WILLMAR - A large chicken egg-laying facility in Renville County and another turkey farm in Meeker County are the latest cases of avian influenza to be reported in Minnesota.
The Renville County complex reportedly involves a “couple million” chickens, according to Dr. Dale Lauer, who supervises the Board of Animal Health poultry testing laboratory in Willmar.
“Is this significant? Yes,” Lauer said Thursday.
There are now 87 sites in 21 Minnesota counties where the H5N2 avian influenza virus has been detected.
So far, the disease has affected 5.7 million birds in Minnesota. The number, however, does not include the latest cases from the two sites reported Thursday.
The official number of poultry from those sites will likely be reported later this week or early next week, but Lauer said the number from the Renville County farm involved a couple million chickens.
Because of the deadly nature of the virus, Lauer said when one barn on a farm site tests positive, then all the birds on the premises are classified as infected, which is why the number of chickens from the Renville County facility is so high.
In spite of new sites being identified and the large number of birds affected in the latest testing, Lauer said many tests come back negative and the total number of cases being reported each week has decreased since the peak of the outbreak about three weeks ago.
“From our peak we have dropped so that the number of positive premises has decreased,” he said. “We’ve entered a different phase now of trying to get these businesses back going again.”
That process takes time and resources.
“The back end of the event is making sure you’ve got places cleaned up, ensuring the virus is gone - to the best of our ability. And of course, with that, there’s some additional down time,” he said.

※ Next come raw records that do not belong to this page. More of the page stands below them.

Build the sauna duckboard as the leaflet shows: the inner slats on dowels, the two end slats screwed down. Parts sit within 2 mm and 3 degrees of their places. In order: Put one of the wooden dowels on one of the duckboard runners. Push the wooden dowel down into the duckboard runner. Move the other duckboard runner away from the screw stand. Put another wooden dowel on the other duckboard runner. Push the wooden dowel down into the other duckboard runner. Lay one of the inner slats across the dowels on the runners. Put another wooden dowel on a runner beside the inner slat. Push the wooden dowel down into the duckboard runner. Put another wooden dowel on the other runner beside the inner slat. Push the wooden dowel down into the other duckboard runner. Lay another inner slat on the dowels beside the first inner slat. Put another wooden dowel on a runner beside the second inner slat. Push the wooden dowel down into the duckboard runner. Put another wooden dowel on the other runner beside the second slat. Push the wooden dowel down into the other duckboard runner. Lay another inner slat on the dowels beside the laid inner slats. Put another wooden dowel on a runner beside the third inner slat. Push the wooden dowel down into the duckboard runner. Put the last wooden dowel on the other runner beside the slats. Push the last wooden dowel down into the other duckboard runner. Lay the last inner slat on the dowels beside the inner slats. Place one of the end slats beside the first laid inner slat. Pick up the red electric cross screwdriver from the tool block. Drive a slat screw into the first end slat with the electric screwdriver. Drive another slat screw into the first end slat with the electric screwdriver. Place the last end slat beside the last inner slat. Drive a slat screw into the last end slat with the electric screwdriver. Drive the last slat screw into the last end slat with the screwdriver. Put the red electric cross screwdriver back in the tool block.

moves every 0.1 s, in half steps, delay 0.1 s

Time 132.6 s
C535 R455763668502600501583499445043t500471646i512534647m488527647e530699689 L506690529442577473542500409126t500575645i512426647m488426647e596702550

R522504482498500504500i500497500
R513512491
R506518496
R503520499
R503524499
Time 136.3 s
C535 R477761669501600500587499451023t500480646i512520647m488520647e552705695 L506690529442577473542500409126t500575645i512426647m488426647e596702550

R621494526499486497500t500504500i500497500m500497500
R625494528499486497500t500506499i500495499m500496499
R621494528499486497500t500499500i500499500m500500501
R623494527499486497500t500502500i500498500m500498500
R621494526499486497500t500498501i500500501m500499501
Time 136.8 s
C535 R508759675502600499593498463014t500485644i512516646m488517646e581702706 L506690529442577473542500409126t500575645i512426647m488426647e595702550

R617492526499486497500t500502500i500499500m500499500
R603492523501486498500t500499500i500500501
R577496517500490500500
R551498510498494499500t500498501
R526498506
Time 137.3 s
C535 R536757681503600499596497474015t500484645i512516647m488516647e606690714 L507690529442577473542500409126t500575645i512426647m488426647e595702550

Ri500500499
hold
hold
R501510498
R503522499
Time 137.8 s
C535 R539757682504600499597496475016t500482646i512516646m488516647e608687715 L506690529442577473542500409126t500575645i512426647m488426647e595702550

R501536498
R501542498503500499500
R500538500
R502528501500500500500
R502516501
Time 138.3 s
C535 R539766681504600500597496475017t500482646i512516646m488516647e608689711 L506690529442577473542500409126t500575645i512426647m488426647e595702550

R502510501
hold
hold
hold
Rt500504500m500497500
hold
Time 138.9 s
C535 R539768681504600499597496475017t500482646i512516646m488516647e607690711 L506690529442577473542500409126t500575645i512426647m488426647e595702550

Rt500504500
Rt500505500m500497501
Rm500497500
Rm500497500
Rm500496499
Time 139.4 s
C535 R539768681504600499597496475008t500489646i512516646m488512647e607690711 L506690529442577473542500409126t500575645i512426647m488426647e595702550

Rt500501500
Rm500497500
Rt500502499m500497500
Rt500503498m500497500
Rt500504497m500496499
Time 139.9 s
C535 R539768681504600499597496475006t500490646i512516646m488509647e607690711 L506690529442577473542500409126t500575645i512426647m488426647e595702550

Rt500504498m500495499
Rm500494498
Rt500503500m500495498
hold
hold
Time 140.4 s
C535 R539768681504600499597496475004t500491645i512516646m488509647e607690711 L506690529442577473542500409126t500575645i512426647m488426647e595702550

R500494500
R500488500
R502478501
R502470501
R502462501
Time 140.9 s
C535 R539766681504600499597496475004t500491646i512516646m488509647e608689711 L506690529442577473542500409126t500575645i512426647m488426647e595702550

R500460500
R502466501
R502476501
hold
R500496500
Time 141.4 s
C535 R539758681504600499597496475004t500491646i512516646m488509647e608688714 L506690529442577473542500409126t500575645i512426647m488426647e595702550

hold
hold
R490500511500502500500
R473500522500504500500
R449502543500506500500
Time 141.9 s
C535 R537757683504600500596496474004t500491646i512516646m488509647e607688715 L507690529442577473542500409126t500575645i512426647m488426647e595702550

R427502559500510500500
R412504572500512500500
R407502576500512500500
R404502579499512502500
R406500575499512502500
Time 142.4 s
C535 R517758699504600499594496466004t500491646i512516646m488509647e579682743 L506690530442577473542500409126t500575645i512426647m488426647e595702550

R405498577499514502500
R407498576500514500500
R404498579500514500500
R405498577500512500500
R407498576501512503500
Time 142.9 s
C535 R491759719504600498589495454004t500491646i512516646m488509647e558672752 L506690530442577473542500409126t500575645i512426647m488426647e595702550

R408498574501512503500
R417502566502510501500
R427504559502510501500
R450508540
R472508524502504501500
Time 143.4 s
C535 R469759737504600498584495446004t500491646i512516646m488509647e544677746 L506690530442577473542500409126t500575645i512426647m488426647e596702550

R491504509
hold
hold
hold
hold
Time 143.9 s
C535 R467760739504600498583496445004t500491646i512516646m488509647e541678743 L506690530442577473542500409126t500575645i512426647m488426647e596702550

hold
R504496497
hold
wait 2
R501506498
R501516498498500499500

Birds that died from the disease, or were euthanized to prevent the spread of the virus, are composted inside the barns.
That step takes about 30 days and is followed by extensive cleaning and disinfecting that takes about a week.
After the barns are tested to ensure “to the best of our ability” that they are disease-free, the barns must sit empty for another 21 days, Lauer said.
The entire process, starting from when the virus is detected until new poults or chicks are brought in, takes about three months, he said.
“There have certainly been more bad days than good days and certainly depressing days for people, especially when some of these reports come out,” Lauer said.
But he said, for the most part, producers are “hanging in there” and trying to regroup from the losses.
“There’s nobody I talked to that’s saying, ‘let’s throw in the towel,’” he said.
Instead there’s an attitude of “we are going to continue to battle this as best we can.”
Reuters reported Thursday that the USDA has confirmed avian flu in 16 states. Because the virus has been spreading to other states, including Iowa and Nebraska, some of the U.S. Department of Agriculture support staff has left Minnesota to help producers in other areas.
That has meant relying more on state resources, Lauer said.
The never-ending testing process has not slowed down and Lauer said there’s “not much sleep for some of us in the trenches. But we’ll persevere. We’ll get through this.”
He said people are working together to respond to the disease and restore the state’s poultry industry.
“We’ve got producers out there, we've got an economy, we've got a community we need to keep going,” Lauer said.